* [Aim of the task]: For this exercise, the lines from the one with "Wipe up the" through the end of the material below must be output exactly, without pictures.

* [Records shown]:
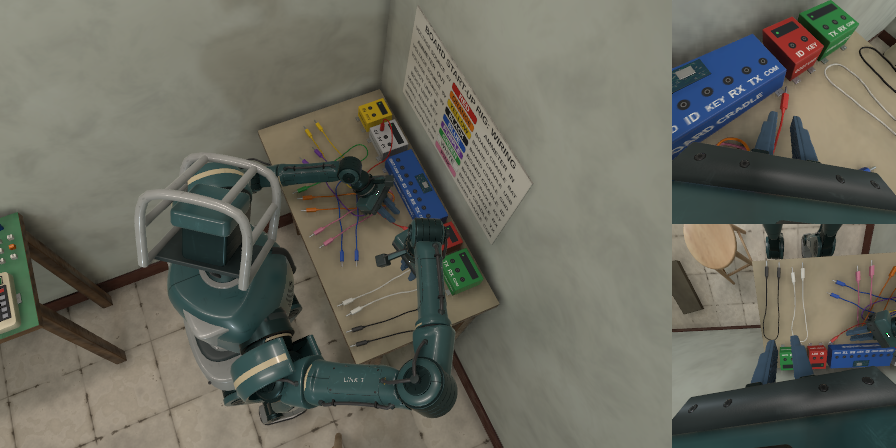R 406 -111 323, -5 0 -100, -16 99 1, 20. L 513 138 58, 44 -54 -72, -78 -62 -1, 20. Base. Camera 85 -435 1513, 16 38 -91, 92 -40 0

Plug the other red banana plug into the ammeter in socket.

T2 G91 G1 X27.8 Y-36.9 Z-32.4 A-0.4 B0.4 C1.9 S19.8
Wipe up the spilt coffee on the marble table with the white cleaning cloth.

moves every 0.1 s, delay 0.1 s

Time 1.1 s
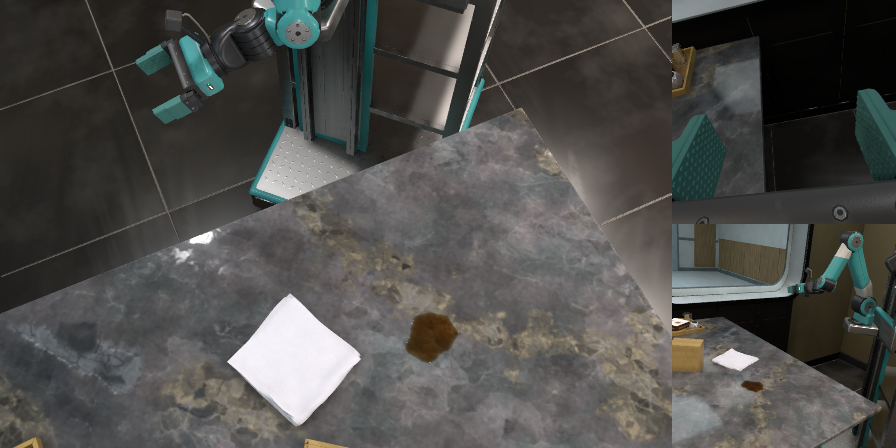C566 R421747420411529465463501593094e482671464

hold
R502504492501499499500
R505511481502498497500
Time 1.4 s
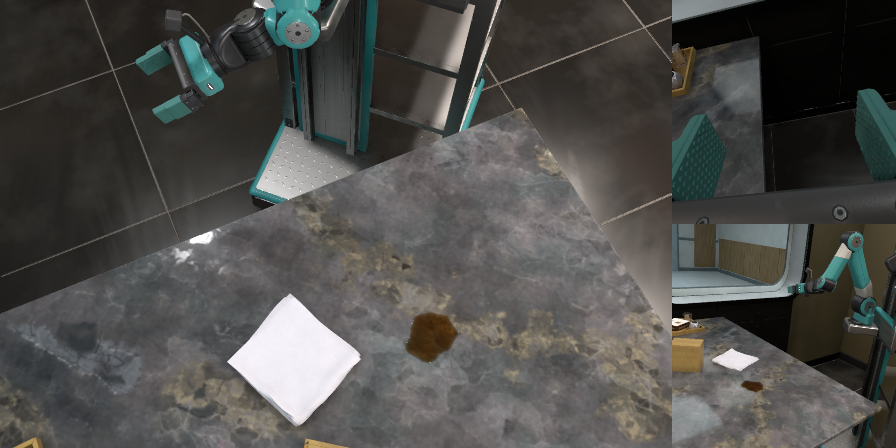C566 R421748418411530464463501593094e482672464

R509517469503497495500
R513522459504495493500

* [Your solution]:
Wipe up the spilt coffee on the marble table with the white cleaning cloth.

moves every 0.1 s, delay 0.1 s

Time 1.1 s
C566 R421747420411529465463501593094e482671464

hold
R502504492501499499500
R505511481502498497500
Time 1.4 s
C566 R421748418411530464463501593094e482672464

R509517469503497495500
R513522459504495493500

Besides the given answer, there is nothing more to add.